Ветер западный — страница 15 из 54

— Видите ли, я подслушал исповедь девочки-прислуги, — пояснил благочинный. — Забавно она высказывалась, не правда ли? Тауншенд ссорится с женой, связывает ее. Из-за чего они поссорились? Говорят, Сесили Тауншенд очень расстроена смертью Ньюмана. Больше, чем многие прочие.

— Грех ваш прощен. Прочтите пять раз “Отче наш”. А теперь прошу, уходите. Я устал.

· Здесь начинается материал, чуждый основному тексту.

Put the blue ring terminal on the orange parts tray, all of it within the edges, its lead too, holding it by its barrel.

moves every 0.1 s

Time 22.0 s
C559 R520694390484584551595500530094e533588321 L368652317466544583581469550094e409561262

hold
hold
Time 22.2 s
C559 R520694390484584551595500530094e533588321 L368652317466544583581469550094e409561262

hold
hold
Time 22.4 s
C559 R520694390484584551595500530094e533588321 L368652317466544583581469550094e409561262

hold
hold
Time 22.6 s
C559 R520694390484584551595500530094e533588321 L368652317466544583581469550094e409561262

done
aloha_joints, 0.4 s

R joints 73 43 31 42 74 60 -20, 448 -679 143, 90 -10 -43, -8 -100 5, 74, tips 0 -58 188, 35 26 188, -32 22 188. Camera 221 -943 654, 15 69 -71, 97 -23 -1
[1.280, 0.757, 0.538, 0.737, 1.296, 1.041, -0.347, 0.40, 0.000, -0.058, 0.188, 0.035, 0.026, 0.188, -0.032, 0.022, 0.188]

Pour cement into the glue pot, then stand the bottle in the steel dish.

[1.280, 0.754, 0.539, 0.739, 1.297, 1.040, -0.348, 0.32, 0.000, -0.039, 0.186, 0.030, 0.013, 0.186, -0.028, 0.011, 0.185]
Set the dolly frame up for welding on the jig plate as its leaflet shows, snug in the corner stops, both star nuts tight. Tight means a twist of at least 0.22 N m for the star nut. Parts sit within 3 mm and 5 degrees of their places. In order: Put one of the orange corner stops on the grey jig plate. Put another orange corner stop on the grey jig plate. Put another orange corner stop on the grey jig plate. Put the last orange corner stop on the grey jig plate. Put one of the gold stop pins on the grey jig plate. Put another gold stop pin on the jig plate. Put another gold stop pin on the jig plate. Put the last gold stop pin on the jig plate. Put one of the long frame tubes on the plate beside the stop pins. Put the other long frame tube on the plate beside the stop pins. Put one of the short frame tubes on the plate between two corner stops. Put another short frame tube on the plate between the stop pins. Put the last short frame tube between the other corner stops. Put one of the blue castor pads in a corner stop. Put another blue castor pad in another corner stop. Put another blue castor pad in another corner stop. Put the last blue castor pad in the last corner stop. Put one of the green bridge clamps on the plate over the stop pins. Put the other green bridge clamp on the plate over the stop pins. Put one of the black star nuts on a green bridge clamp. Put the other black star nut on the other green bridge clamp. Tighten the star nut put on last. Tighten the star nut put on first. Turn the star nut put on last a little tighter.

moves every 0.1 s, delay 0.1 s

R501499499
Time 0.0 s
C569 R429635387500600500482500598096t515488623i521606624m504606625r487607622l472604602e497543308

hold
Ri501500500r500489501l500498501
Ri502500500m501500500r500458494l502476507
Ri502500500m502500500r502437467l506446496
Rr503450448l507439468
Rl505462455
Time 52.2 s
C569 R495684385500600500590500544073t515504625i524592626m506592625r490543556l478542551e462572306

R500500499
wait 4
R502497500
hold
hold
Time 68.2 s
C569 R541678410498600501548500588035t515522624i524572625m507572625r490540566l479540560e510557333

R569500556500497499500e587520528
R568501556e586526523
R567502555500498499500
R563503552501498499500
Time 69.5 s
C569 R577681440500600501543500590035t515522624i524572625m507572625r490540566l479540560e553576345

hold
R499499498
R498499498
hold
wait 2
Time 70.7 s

— Будь краток, безжалостен и побыстрей заканчивай. Разве не так проходит исповедь? Заставить их прийти и отослать прочь. Нет нужды выслушивать их речи.

— Чего вы хотите? — спросил я.

— Расскажите о Ральфе Дрейке.

— При чем тут Ральф Дрейк?

— Он был влюблен в вашу сестру, а ваша сестра, по слухам, была не чужой Ньюману. Соперничество, как думаете?

— Целитесь наобум, — окончательно рассвирепел я.

Благочинный был из тех людей, кто сбивает камнями птиц, зажмурившись.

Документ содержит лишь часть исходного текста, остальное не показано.